Indian Write-Ups

Diagnosis
 
1  2  
Menopausal syndrome: A myth?
- Dr Lily Joshi, MD
Consulting Physician

Psychological Symptoms

Mood disturbances:

  • Irritability,
  • Easy crying,
  • Feeling of unhappiness, futility, frustration, loneliness,

Loss of interest in surroundings, listlessness, diminished libido.

Attention seeking.

Hypochondriasis.

Obsessive compulsive behaviour.

Depressive thoughts, rarely suicidal ideation.

Management

Having understood the problem, a clinician can help the women in the following ways:

First fulfil the prerequisites- A careful history, thorough examination and necessary investigations are the first steps to ascertain that there is no physical illness.

Short term pharmacotherapy to give symptomatic relief – which is so necessary to build trust and rapport.

Emphasis on regular exercise and good nutrition towards general fitness. Convince the patient that a fit and trim body harbours a sound mind.

Judicious use of anti-depressants/anxiolytics to hold the patients to tide over the 'mid-life crisis’, and to contemplate other options.

A careful inquiry about patient’s hobbies, interests, skills, capabilities of the past and the present, her educational qualifications, her aspirations and ambitions which may have been thwarted.

Encourage her to revive any such activity, to turn a new leaf, to begin anew. Counsel other members of the family to ensure their cooperation and support.

The options are innumberable. The choice has to be made by the patient. She may take up teaching, singing, painting, sewing, embroidery work, cooking, yoga etc. She may start further education. Facilities for diploma courses are available. She may take up a part-time or full-time job; even self-employment pursuits like a small-scale business.
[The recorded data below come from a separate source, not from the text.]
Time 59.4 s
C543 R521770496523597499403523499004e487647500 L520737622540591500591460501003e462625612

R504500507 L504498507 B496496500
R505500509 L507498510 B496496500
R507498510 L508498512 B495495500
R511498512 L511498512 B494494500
She should spend at least a few hours outside her house in a productive way, rather than ‘stew in her own juices’ or she may start a cottage industries right in her house. Opportunities to interact with different people, to earn money, to win accolades for excellent work, to gain recognition, will go a long way to build up her self-esteem by providing the necessary ‘positive strokes’.
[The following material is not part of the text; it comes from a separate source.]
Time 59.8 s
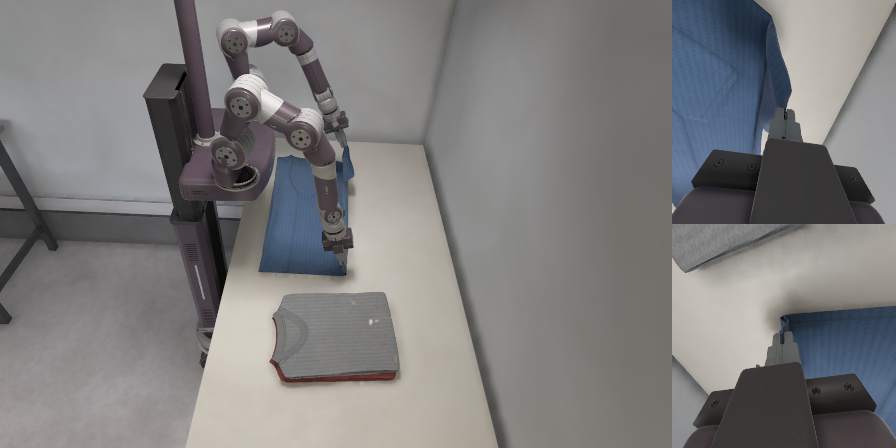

As the patients takes tentative steps towards this goal, her symptoms slowly disappear and requirement for medications and even counselling becomes less and less. When the patient creates her own niche, she does not need ‘secondary gain’- sympathy or attention. This results in total resolution of the ‘menopausal syndrome’. This well-adjusted, balanced person, can even face true menopause valiantly, because for her ‘life begins at forty’.